4. OPÇÃO DO SISTEMA PROCESSUAL BRASILEIRO


O sistema adotado no Brasil era o misto. Na Constituição Federal de 1988, foram
delineados vários princípios processuais penais, que apontam para um sistema
acusatório; entretanto, como mencionado, indicam um sistema acusatório, mas não o
impõem, pois quem cria, realmente, as regras processuais penais a seguir é o Código
de Processo Penal.
De outra parte, encontram-se na Constituição as normas prevendo a existência da
polícia judiciária, encarregada da investigação criminal. Para essa fase, por óbvio, os
postulados acusatórios não se aplicavam. Porém, com a reforma trazida pela Lei
13.964/2019, muita coisa foi alterada na captação de provas durante a investigação
criminal.
Em primeiro lugar, o art. 3º-A do CPP mencionou, expressamente, que o processo
penal “terá estrutura acusatória, vedadas a iniciativa do juiz na fase de investigação e a
substituição da atuação probatória do órgão de acusação”. Criou-se, ainda, a figura do
juiz das garantias (art. 3º-B, CPP) com várias atribuições, mas com a principal delas:
controlar a legalidade da investigação criminal e salvaguardar os direitos individuais.

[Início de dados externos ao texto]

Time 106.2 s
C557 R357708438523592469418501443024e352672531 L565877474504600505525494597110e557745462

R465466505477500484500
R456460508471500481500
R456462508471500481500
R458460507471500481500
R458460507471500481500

Enfim, torna-se o fiscal da atividade investigatórias de outros órgãos públicos.
Com isso, afastando-se o juiz do processo de qualquer participação no
procedimento investigatório e, até mesmo, vedando o seu acesso aos autos do
inquérito, depois de recebida da denúncia, pelo juiz das garantais, o processo penal
tomou rumo em direção do sistema acusatório.
Entretanto, não se atingiu um sistema puro, mas mitigado, pois continuam todos os
poderes instrutórios do magistrado, durante o processo, agindo de ofício em variadas
situações. É preciso refletir sobre isso e verificar se, realmente, o sistema puro seria o
ideal para o processo penal brasileiro.
A figura do juiz das garantias, prevista nos arts. 3º-A a 3º-F, do CPP, ainda não
entrou em vigor, pois uma liminar do STF suspendeu a sua eficácia por prazo
indefinido até que o Plenário da Corte avalie o mérito (Medida Cautelar na Ação
Direta de Inconstitucionalidade n. 6.299-DF, rel. Luiz Fux, 22.1.2020).

SÍNTESE
Sistema inquisitivo: ausência de contraditório e ampla defesa; sigilo no procedimento; ausência ou limitação de
recursos; inviabilidade de recusa do órgão investigador/julgador; confusão no mesmo órgão das funções acusatória
e julgadora; predomínio da linguagem escrita.
Sistema acusatório: enaltecimento do contraditório e da ampla defesa; publicidade dos atos; duplo grau de
jurisdição assegurado; possibilidade de recusa do julgador; impossibilidade de confusão no mesmo órgão de
acusador e juiz.
Sistema misto: início da investigação contando com os princípios regentes do sistema inquisitivo; processo-
crime instruído pelos princípios condutores do sistema acusatório; predomínio da linguagem oral.